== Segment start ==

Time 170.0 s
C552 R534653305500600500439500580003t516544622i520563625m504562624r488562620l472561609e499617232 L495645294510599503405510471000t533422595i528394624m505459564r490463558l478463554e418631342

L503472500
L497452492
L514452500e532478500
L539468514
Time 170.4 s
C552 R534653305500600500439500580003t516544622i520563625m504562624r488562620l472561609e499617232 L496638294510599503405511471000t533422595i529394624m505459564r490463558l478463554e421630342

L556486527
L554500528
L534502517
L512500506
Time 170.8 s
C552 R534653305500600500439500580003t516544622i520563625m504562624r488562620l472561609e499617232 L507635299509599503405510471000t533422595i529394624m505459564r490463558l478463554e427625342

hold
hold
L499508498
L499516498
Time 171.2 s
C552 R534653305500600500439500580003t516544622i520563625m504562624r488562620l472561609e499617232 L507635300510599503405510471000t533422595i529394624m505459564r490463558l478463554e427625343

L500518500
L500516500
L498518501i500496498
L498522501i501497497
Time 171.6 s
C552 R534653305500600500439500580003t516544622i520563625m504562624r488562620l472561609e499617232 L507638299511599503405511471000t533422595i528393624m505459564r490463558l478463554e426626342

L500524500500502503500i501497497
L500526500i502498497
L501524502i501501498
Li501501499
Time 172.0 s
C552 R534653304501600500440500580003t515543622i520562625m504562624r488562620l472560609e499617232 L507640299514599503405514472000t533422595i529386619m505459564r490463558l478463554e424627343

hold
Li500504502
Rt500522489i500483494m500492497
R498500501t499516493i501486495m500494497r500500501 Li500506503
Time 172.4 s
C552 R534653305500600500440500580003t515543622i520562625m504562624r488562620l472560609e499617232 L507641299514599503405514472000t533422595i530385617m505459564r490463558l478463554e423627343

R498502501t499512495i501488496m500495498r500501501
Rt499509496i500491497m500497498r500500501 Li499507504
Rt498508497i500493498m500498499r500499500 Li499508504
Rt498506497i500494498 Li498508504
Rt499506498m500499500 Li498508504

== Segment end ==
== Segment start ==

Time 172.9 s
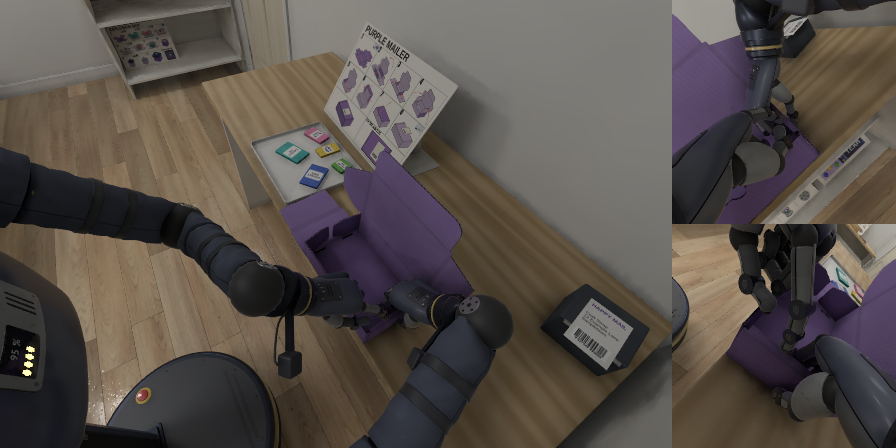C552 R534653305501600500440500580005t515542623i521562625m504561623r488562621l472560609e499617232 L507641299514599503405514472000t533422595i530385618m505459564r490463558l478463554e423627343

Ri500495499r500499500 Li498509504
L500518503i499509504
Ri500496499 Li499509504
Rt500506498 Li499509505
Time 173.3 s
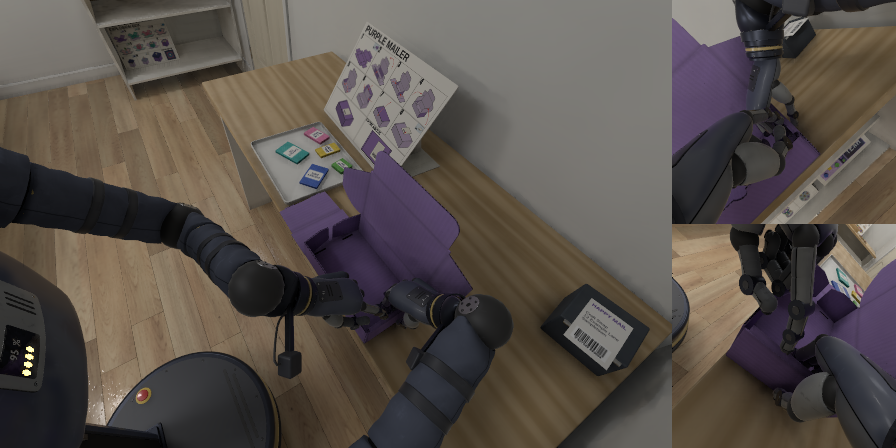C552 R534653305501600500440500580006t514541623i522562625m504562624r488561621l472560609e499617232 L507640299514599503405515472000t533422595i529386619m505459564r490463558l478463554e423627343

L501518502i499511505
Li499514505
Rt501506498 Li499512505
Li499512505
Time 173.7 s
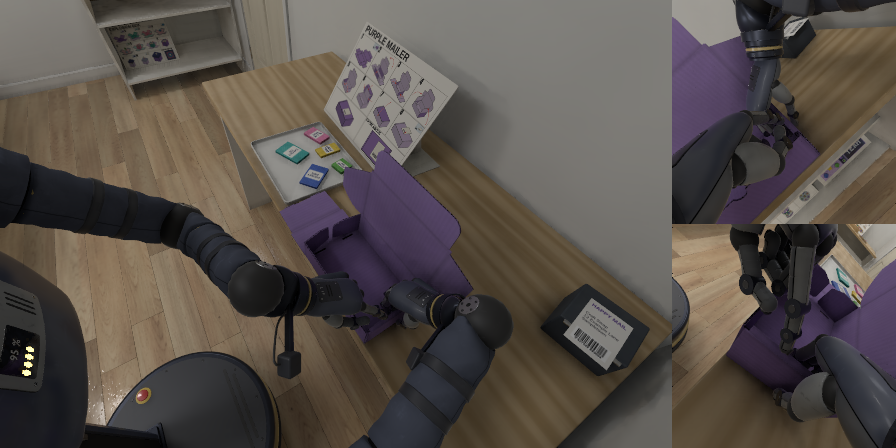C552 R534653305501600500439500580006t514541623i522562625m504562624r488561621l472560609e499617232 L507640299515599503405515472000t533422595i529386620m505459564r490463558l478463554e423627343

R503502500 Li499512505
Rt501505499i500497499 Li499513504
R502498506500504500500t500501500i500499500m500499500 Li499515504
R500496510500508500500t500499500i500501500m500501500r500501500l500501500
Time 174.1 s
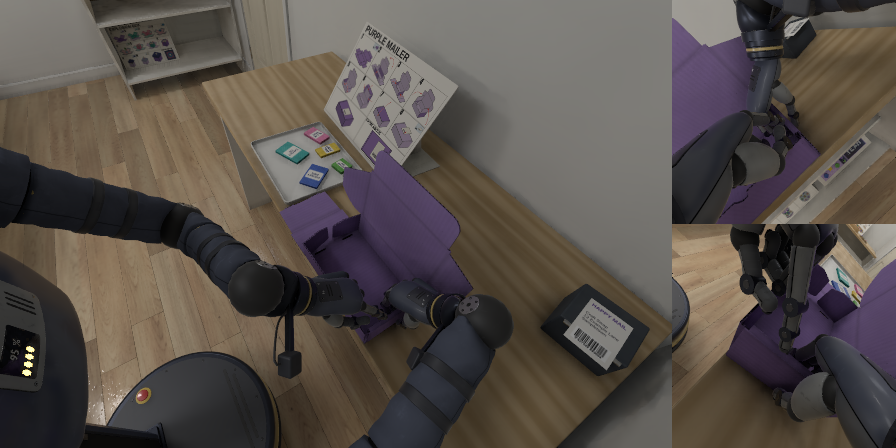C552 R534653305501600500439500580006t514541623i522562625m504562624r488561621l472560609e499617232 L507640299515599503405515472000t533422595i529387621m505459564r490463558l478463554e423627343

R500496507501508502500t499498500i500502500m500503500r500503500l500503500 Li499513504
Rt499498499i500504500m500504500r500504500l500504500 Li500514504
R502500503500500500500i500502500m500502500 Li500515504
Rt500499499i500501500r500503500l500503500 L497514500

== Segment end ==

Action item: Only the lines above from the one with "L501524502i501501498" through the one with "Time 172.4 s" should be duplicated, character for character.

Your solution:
L501524502i501501498
Li501501499
Time 172.0 s
C552 R534653304501600500440500580003t515543622i520562625m504562624r488562620l472560609e499617232 L507640299514599503405514472000t533422595i529386619m505459564r490463558l478463554e424627343

hold
Li500504502
Rt500522489i500483494m500492497
R498500501t499516493i501486495m500494497r500500501 Li500506503
Time 172.4 s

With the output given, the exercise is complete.